Ronald estava em um terrível acidente de carro causado por um motorista bêbado que estava em alta velocidade e passou um sinal vermelho. Durante sua hospitalização e recuperação, ele pensou no acidente e em como isso mudaria permanentemente sua vida. Ele acredita que ele deve ter feito algo errado e se culpa por sua situação (por exemplo, deveria ter dirigido em uma rua diferente, deveria ter se desviado do veículo que se aproximava, não deveria ter saído à noite).

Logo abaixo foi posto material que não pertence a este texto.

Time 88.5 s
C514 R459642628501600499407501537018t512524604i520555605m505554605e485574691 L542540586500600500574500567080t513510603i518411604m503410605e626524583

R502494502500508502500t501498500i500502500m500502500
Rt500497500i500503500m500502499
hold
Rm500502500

Heather está em um casamento tumultuado há sete anos. Seu marido, Cole, trabalha longas horas. Ele tem muito estresse em seu trabalho e quer encontrar serenidade e conforto em casa. Recentemente, após o nascimento de seus gêmeos, Cole ficou tão zangado com o estado de sua casa e a preocupação de Heather com as crianças, que ele a atingiu em várias ocasiões. Heather acredita em Cole quando ele alega que é culpa dela que ele a agride porque ela dá mais atenção aos gêmeos do que a ele ou às suas responsabilidades domésticas.

Jogar o jogo da auto-culpa pode ser destrutivo. Embora a revisão de suas ações para determinar o que correu bem e o que deu errado possa ser altamente benéfica, ficar preso à “autochamada” tem o potencial de ser psicologicamente destrutivo. Não queremos dizer que as pessoas não devam reconhecer quando estão em falta. Quando você assume a responsabilidade por um erro ou por um erro de julgamento, pode

  • dar-lhe uma visão
  • fornecer um roteiro para ajudá-lo a rever como avançar
  • fazer com que você corrija um erro
  • Encorajo-vos a crescer

Auto-culpa é um processo completamente diferente, já que muitas vezes evolui para um traço – uma reação “automática” quando as coisas dão errado. Por exemplo, “Se eu tivesse …, isso não teria acontecido. É minha culpa.”

Adivinhar-nos depois de termos experimentado uma situação negativa ou prejudicial é natural e comum. Isso é diferente de conduzir um post-mortem para descobrir o que deu errado e por que, para que possamos aprender e, com sorte, evitar a recorrência de tal evento. Isso pode ser psicologicamente adaptativo e pode diminuir sentimentos de desamparo.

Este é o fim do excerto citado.